Cystoscopy usually shows broad-based, often polypoid masses with ulcerated and hemorrhagic surfaces. The sarcomatoid component of SCUB is often present in the deeper portion of the tumor; therefore, detection of this component in the voided cytologic specimen is low. In this case, urine cytology was Class III. CT scans and MRI can be included in the staging and metastatic workup for invasive bladder cancer. In this case, CT revealed contrast-enhanced wall thickening; however, MRI did not reveal obvious muscle invasion of the tumor.
Using immunohistochemistry for diagnosis, the expression of epithelial and mesenchymal markers, such as cytokeratin and vimentin, was positive. 4 Based on immunohistochemical features and hematoxylin and eosin staining, this case was diagnosed as urothelial carcinoma with sarcomatoid/osteosarcoma variant with both an associated urothelial carcinoma component and a sarcomatoid component (Figure 2(g)–(j)). The sarcomatoid variant lesion also retained the elements of basal-type urothelial carcinoma.
TUR-BT is performed for the diagnosis and treatment of SCUB. TURBO or en-bloc TUR-BT is effective for complete tumor resection, accurate staging, and identification of vascular invasion. 5 In this case, the tissue obtained by TURBO showed the transition from urothelial carcinoma to sarcoma and was also useful in the assessment of resected margins and vascular invasion (Figure 2(e) and (f)).

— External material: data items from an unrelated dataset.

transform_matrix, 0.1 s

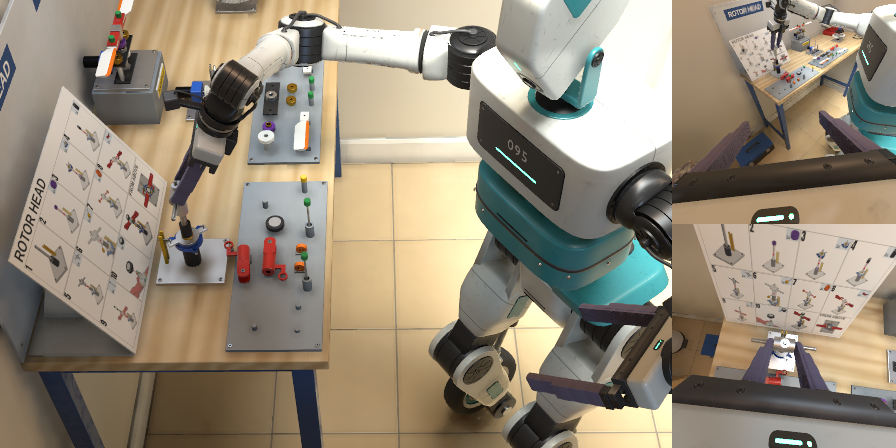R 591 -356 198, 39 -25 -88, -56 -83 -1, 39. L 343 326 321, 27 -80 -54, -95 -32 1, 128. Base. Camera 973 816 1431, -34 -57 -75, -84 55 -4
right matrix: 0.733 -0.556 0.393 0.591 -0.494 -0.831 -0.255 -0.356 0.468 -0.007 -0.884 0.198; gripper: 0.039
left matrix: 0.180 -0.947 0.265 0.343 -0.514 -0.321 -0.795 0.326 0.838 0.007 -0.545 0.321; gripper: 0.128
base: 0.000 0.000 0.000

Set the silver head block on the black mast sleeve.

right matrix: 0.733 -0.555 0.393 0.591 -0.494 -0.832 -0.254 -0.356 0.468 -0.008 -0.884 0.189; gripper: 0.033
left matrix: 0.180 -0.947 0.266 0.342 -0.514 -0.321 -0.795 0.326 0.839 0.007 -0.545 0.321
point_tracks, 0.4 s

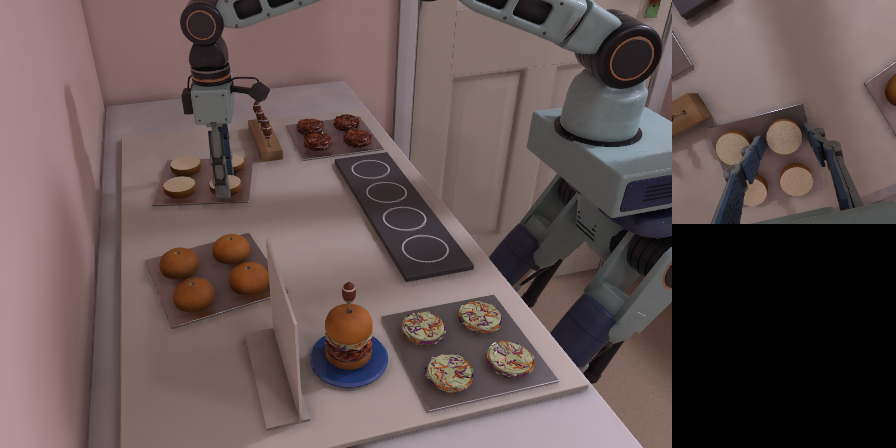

No standardized treatment protocol is available for this disease because of the rarity of SCUB and the absence of randomized controlled trials. Various combinations of neoadjuvant or adjuvant chemotherapy, chemotherapy for metastatic disease, and radiation therapy after radical surgery have been advocated due to the high local recurrence and metastasis rates of the tumor after radical cystectomy. We performed radical cystectomy. However, the patient developed lung metastases in a short period. The patient received chemotherapy with doxorubicin according to the chemotherapy regimen for osteosarcoma. 6 As the patient had only one metastatic site after chemotherapy, we removed the residual site. The patient has been alive without recurrence for 18 months after the lobectomy. SCUB has worse disease-specific and overall survival than conventional high-grade urothelial carcinoma; however, aggressive treatment for SCUB can lead to long-term remission status.
Conclusion
We presented a case of urothelial carcinoma with sarcomatoid/osteosarcoma variant. As most investigators have reported poor outcomes for patients with SCUB regardless of the type of treatment, early diagnosis and treatment are necessary for the cure of the disease.
Footnotes
Declaration of conflicting interests
The author(s) declared no potential conflicts of interest with respect to the research, authorship, and/or publication of this article.
Ethical approval
Our institution does not require ethical approval for reporting individual cases or case series.
Funding
The author(s) received no financial support for the research, authorship, and/or publication of this article.
Informed consent
Written informed consent was obtained from the patient for his anonymized information to be published in this article.